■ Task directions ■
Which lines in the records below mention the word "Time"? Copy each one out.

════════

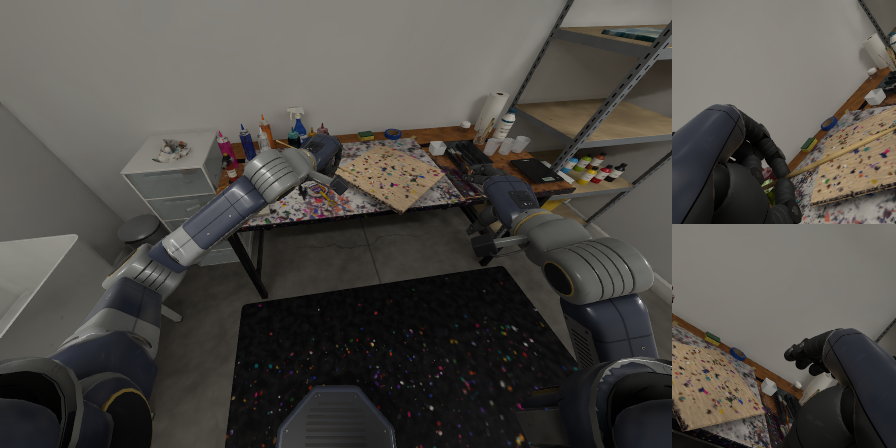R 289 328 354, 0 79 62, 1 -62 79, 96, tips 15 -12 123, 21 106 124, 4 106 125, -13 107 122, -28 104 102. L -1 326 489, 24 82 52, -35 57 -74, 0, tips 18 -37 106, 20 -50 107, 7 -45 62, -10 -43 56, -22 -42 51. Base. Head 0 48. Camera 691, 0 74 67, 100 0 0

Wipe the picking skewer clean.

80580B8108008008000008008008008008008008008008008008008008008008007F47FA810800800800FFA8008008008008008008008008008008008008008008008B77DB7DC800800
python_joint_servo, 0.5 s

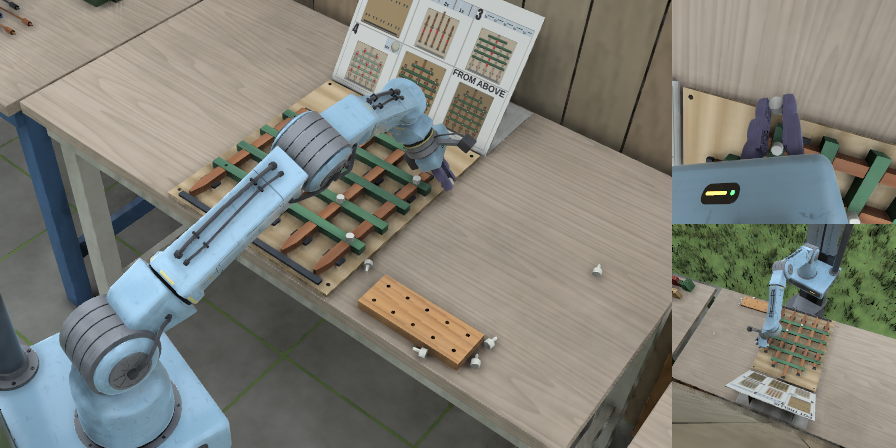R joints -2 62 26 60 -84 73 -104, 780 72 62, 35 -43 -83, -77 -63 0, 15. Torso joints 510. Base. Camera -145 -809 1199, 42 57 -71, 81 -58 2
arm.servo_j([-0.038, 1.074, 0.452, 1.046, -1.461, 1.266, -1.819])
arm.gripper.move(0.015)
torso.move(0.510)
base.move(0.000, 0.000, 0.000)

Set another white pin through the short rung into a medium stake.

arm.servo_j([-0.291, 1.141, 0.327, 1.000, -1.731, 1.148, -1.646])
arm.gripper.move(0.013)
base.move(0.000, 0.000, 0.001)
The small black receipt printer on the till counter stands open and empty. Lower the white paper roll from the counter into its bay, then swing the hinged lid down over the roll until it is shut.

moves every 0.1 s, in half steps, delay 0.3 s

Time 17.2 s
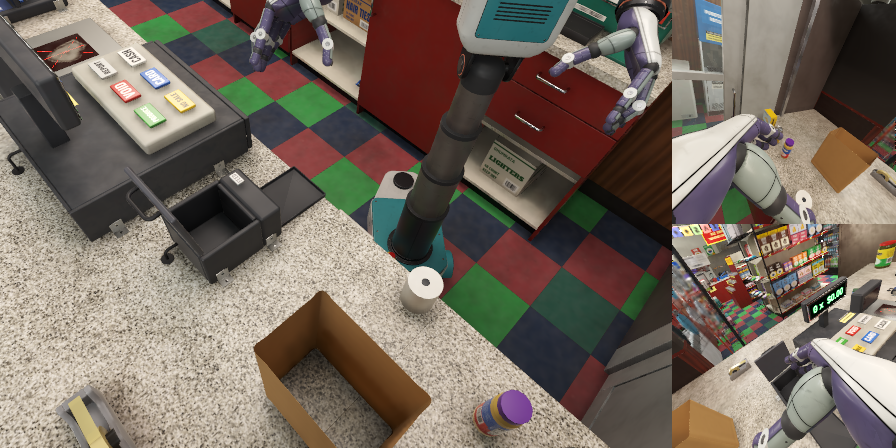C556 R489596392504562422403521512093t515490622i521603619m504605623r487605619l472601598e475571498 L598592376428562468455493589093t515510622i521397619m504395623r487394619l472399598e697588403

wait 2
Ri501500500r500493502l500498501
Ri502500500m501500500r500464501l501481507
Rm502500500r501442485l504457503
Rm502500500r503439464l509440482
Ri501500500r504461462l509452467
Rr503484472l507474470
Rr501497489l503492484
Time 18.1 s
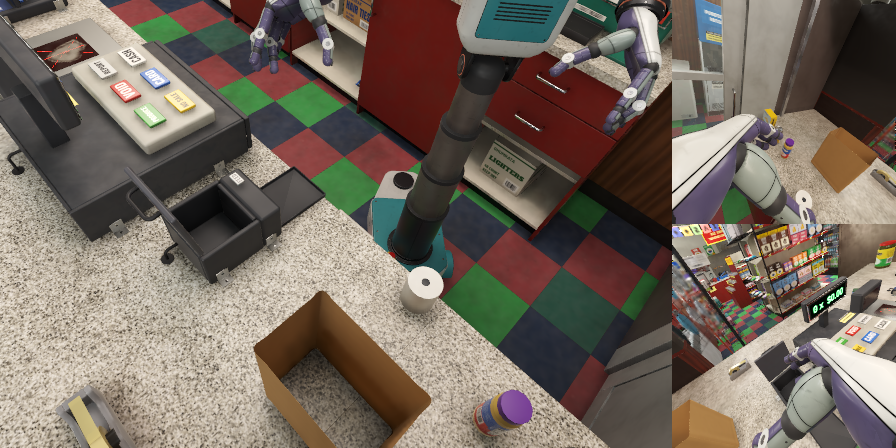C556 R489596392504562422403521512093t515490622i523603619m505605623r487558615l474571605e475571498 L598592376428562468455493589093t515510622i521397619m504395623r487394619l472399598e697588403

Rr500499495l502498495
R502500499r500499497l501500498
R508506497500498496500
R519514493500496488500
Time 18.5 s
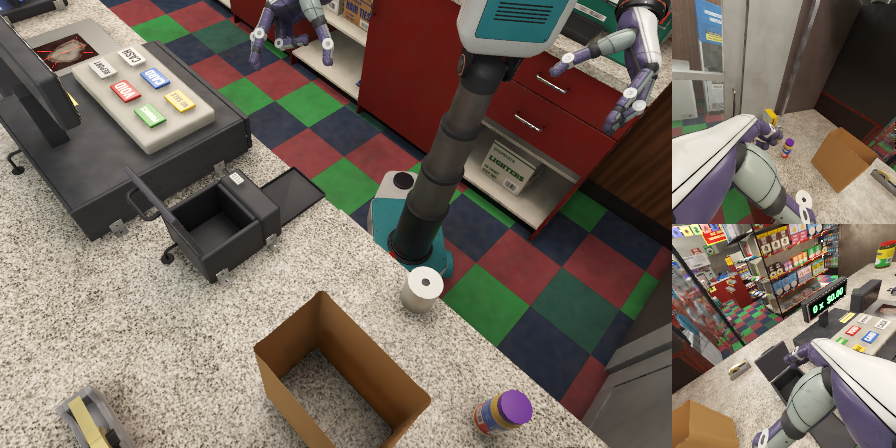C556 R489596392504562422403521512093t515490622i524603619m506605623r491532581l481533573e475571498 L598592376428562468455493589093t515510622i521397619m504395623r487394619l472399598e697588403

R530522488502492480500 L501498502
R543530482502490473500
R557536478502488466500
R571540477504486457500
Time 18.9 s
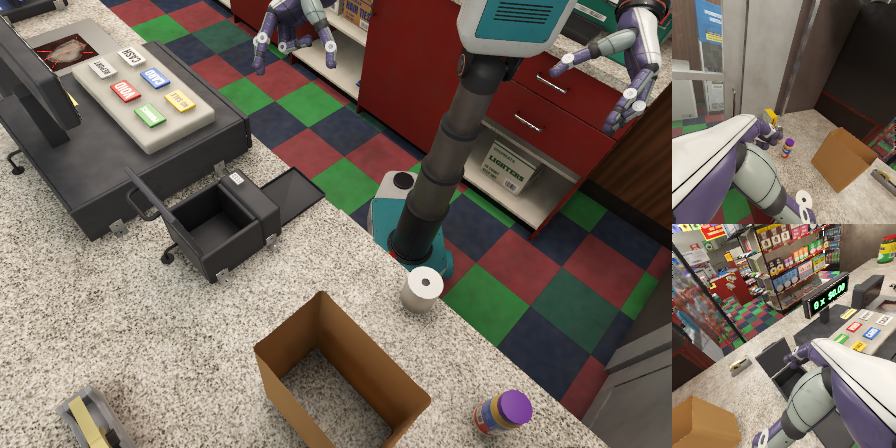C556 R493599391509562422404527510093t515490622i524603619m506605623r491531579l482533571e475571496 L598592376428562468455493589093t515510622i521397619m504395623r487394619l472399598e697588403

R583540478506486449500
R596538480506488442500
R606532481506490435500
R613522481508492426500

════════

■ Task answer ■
Time 17.2 s
Time 18.1 s
Time 18.5 s
Time 18.9 s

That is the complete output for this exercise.